The Honeys breaks away from gender norms and conformity, offering readers an inventive story about the abuse and expectations of women.
Mars heads back to his stifling and archaic summer camp in The Honeys to solve the mystery behind his sisters’ descent into madness, unraveling the camp’s dark secrets behind it.
The story starts with Caroline, Mars’ twin sister, saying that she loves him right before she attempts to kill him. Fighting for his life, he clings to her, even as she launches them over the railing, crashing into a chandelier, leading to her death.
They said cancer in her brain caused her to act in such a way. But Mars has other ideas. Mars believes that the prestigious Aspen Conservancy Summer Academy led to her death. Determined to figure it out, he makes his way back to the camp that once tried to burn him alive for being himself.
Mars is genderfluid, breaking away from the predetermined and socially imposed gender roles. He does his nails and wears sandals and crop tops. They are unapologetically themselves.
And I loved that.
Through Mars, the story is breaking apart those gender roles that put women in one position and men in other. Roles that pigeonhole people to unhappiness. There is a lot of thoughtfulness in the story as it begins with Mars remaking himself to be the macho male in the story to solve his sister’s murder. But, even she had a role to fill that was slowly killing her. The Honeys, the group of girls who tend to the bees, also have a role to fill that threatens to break them and kill them.
It is exciting to see Mars develop as a character and see La Sala break up from conformity and focus on building their personal identity.
Much like with the cover, The Honeys is quite trippy. La Sala captures the eerie atmosphere and unsettling sense that something is wrong with the Aspen Conservancy Summer Academy. The woods have a powerful dark secret lurking within them, controlled by the Honeys.

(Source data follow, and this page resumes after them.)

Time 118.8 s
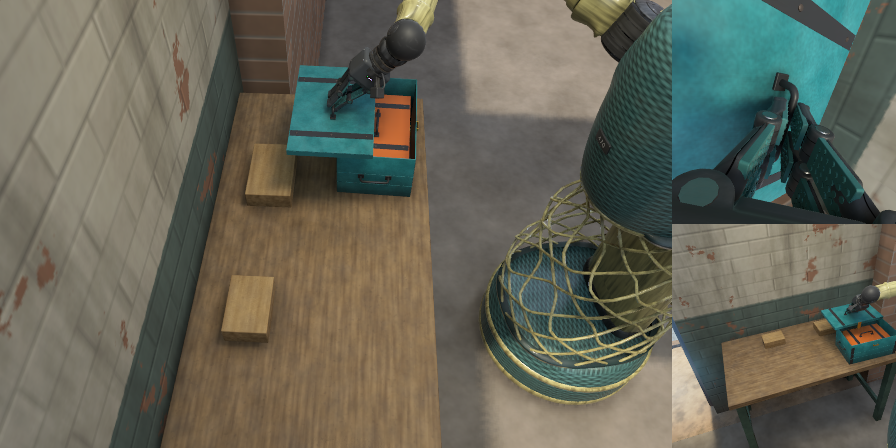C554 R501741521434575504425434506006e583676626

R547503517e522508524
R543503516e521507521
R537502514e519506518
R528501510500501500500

Admittedly, there were times when the story’s pacing moved too quickly, allowing the readers to get lost. In addition, the transitions from scene to scene were not always clear as the story approached its ending. Sometimes it is unclear who we are supposed to be following or what is happening in a particular scene, forcing the reader to re-read pages.
The speed at which the reader must read the story is slower than the plot’s lighting pace.
The Honeys is certainly a trippy novel. Bending the social norms, it criticizes and highlights the unfairness of conformity while developing an unsettling and thought-provoking story.